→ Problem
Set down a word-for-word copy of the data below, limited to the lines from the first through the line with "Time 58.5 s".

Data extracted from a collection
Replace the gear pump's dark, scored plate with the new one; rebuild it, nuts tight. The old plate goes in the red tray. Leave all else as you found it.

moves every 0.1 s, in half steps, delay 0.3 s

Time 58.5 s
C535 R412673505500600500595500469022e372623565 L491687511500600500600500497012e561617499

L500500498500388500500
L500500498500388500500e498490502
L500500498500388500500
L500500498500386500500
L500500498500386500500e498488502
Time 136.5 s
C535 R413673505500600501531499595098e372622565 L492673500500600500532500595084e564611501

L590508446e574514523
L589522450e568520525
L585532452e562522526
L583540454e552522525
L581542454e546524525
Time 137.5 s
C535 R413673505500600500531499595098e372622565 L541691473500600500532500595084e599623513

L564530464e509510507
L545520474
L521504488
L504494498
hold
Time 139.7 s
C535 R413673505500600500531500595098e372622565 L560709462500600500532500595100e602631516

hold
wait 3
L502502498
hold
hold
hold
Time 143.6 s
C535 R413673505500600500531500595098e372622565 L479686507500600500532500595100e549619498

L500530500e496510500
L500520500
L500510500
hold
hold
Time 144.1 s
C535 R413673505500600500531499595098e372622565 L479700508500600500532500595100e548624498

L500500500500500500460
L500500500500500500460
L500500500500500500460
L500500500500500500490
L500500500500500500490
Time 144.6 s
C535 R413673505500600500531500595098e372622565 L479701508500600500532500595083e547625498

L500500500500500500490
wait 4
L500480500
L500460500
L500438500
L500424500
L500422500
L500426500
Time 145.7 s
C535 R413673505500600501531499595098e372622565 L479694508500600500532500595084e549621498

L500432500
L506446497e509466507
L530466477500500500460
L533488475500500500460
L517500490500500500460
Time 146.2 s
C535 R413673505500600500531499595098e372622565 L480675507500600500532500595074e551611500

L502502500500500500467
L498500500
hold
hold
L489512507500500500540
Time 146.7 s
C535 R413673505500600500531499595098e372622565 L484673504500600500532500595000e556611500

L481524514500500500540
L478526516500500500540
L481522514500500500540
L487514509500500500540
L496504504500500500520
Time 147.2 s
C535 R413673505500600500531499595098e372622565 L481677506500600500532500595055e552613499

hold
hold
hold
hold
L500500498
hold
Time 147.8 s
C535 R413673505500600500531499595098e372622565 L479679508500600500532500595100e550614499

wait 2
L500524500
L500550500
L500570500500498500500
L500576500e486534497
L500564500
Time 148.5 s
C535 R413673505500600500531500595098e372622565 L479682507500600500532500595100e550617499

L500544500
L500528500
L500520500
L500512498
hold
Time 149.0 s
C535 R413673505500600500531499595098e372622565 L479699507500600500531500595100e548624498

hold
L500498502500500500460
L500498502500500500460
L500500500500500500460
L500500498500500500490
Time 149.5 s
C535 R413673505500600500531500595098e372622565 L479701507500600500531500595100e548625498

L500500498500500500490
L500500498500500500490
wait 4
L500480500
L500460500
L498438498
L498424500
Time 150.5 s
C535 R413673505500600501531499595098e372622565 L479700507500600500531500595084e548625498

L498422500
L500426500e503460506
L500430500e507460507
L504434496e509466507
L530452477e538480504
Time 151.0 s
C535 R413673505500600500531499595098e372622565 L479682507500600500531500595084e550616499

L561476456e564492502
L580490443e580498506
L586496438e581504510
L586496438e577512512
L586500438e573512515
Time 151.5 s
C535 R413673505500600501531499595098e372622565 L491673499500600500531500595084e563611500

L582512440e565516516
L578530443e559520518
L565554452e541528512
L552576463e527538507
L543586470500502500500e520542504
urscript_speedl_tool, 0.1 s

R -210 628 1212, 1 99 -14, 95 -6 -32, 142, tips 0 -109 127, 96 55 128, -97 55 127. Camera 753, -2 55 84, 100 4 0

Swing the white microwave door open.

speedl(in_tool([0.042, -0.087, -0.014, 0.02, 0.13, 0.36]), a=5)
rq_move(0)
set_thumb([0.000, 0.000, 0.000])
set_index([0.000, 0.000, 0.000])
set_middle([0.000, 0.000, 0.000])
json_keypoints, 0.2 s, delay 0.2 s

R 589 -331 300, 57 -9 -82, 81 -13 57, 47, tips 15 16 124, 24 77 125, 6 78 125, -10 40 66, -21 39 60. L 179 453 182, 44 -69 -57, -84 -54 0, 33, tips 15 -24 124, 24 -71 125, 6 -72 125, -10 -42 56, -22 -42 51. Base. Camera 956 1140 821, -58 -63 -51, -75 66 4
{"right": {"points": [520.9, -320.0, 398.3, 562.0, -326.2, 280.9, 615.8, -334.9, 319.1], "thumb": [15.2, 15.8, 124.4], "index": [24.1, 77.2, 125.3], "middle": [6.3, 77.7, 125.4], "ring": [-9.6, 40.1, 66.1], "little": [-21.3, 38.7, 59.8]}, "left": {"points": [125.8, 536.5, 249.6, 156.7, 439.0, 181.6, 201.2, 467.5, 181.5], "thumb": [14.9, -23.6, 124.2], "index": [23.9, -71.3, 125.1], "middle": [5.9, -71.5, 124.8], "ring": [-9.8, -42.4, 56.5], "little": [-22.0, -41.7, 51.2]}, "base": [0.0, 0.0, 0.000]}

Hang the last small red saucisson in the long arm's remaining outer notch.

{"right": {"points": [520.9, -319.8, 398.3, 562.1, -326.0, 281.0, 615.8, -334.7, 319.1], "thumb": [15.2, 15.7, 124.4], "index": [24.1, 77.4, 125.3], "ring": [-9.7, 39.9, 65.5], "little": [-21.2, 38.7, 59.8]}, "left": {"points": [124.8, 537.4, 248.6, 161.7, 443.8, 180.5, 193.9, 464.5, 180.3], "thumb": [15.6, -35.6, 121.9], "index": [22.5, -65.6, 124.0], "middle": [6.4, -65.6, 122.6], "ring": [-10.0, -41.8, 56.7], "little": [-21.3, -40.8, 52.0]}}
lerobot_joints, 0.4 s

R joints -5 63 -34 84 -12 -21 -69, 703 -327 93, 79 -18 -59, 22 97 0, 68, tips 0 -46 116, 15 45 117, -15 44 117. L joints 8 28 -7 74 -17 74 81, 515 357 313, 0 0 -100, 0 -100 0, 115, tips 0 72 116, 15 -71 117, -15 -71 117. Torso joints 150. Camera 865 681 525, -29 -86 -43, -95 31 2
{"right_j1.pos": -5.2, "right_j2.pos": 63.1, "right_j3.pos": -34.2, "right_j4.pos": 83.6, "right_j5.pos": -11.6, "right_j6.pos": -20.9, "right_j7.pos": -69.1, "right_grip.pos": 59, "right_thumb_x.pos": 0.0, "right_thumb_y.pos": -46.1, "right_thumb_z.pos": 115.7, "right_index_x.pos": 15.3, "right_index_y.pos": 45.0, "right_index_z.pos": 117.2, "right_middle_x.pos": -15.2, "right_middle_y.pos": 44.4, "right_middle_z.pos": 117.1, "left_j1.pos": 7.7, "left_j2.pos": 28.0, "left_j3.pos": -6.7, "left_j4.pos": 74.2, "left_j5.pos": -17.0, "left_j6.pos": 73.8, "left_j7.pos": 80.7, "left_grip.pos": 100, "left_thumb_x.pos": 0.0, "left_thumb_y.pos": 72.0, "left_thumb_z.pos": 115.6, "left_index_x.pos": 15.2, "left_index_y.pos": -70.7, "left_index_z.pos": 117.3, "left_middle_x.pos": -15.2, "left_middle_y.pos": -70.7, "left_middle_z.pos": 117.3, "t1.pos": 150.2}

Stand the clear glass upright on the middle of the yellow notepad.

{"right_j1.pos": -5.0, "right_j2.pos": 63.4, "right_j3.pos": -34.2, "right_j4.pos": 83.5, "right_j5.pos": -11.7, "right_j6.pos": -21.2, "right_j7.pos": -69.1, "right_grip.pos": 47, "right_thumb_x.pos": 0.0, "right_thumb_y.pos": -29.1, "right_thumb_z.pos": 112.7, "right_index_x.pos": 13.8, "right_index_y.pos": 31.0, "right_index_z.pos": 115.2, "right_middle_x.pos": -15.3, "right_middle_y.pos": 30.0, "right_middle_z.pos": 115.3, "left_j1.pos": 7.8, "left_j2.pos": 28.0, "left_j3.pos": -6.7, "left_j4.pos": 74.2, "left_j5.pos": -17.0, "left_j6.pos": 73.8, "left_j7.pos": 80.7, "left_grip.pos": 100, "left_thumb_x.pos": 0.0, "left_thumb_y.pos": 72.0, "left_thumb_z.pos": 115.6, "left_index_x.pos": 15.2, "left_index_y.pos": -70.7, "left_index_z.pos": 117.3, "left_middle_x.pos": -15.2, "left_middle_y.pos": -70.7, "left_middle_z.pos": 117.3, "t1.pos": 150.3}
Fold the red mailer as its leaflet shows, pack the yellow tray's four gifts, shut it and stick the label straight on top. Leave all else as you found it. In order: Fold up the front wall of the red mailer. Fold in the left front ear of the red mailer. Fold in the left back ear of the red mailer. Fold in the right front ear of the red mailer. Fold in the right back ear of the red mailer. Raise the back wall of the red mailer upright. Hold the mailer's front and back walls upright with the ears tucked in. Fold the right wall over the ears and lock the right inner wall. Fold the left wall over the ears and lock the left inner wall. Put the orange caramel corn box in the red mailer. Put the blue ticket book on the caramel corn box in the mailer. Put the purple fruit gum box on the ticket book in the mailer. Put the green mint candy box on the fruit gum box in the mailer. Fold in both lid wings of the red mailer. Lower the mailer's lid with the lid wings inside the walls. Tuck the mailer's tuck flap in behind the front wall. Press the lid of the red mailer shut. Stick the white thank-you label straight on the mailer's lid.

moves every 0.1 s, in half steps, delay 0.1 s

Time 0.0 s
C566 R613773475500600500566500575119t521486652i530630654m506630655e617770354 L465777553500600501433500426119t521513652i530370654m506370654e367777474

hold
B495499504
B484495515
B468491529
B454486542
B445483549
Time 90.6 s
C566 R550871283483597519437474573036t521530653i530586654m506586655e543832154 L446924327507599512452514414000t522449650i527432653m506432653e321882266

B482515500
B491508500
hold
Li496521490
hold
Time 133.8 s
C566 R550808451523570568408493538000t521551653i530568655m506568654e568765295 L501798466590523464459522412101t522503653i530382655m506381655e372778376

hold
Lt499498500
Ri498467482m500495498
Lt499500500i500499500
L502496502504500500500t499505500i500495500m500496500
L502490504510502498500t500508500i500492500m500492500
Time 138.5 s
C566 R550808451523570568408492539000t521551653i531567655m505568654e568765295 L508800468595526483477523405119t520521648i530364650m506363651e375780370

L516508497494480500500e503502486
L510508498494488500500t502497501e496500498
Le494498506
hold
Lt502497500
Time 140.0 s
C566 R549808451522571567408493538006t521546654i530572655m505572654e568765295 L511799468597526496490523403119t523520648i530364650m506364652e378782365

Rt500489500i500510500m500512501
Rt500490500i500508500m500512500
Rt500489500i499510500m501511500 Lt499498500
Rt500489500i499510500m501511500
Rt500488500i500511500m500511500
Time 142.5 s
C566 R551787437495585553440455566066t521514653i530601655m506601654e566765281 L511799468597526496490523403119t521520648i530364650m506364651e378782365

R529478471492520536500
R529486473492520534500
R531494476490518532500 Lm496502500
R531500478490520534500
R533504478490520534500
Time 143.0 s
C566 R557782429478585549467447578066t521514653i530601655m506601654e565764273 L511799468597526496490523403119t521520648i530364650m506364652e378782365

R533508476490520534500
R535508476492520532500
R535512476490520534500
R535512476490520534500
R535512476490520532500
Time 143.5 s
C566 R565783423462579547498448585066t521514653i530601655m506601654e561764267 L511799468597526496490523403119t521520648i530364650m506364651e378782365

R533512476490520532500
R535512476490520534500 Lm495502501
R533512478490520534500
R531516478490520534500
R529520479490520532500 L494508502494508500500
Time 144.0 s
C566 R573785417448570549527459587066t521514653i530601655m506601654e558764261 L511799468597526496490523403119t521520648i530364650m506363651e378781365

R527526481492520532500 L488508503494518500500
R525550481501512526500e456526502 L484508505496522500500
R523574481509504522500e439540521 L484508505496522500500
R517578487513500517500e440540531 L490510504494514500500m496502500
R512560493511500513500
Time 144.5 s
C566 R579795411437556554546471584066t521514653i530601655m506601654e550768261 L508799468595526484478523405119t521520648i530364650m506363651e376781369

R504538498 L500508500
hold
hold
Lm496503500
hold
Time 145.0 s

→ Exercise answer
Replace the gear pump's dark, scored plate with the new one; rebuild it, nuts tight. The old plate goes in the red tray. Leave all else as you found it.

moves every 0.1 s, in half steps, delay 0.3 s

Time 58.5 s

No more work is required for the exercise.